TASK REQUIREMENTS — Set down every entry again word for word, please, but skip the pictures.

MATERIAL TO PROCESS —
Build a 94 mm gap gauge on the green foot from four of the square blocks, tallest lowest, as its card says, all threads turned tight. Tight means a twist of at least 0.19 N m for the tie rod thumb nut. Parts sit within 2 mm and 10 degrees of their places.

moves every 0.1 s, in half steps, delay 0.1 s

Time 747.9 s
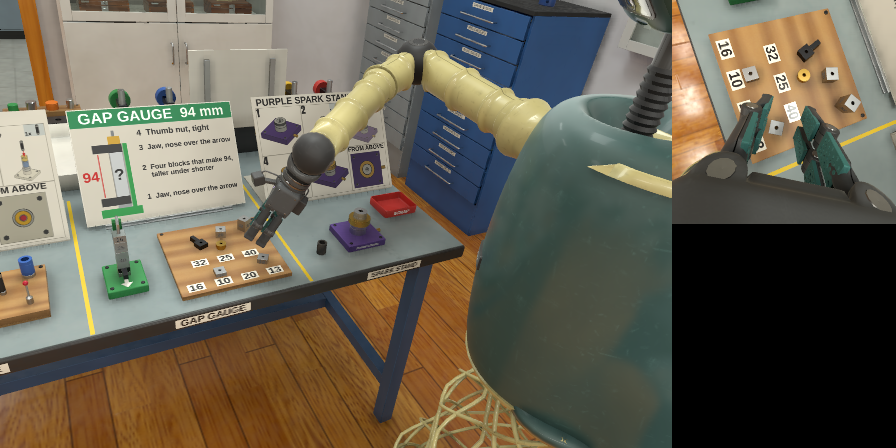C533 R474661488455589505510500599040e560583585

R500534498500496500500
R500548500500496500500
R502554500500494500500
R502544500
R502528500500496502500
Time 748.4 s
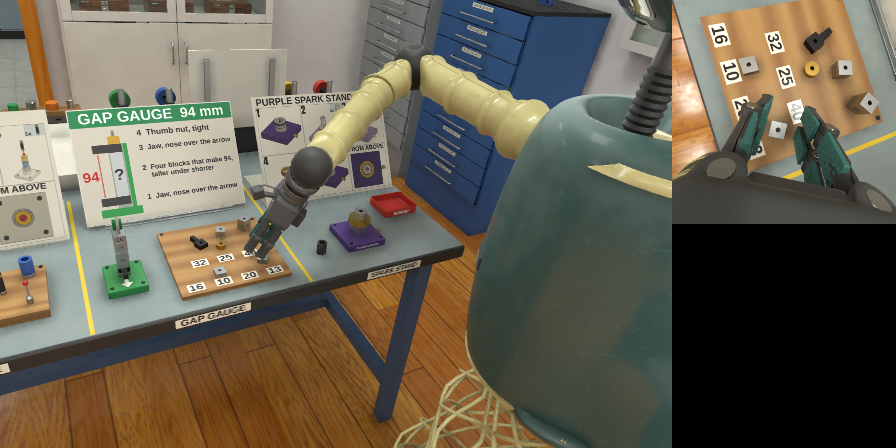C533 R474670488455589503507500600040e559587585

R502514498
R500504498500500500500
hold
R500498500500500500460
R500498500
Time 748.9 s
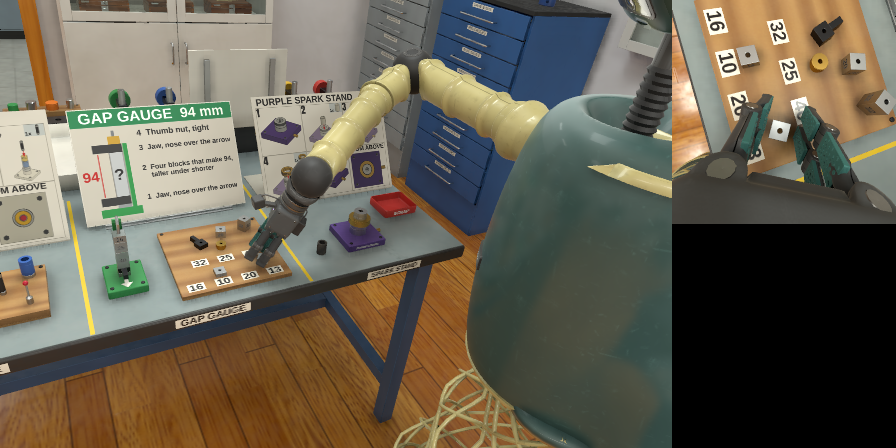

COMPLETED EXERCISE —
Build a 94 mm gap gauge on the green foot from four of the square blocks, tallest lowest, as its card says, all threads turned tight. Tight means a twist of at least 0.19 N m for the tie rod thumb nut. Parts sit within 2 mm and 10 degrees of their places.

moves every 0.1 s, in half steps, delay 0.1 s

Time 747.9 s
C533 R474661488455589505510500599040e560583585

R500534498500496500500
R500548500500496500500
R502554500500494500500
R502544500
R502528500500496502500
Time 748.4 s
C533 R474670488455589503507500600040e559587585

R502514498
R500504498500500500500
hold
R500498500500500500460
R500498500
Time 748.9 s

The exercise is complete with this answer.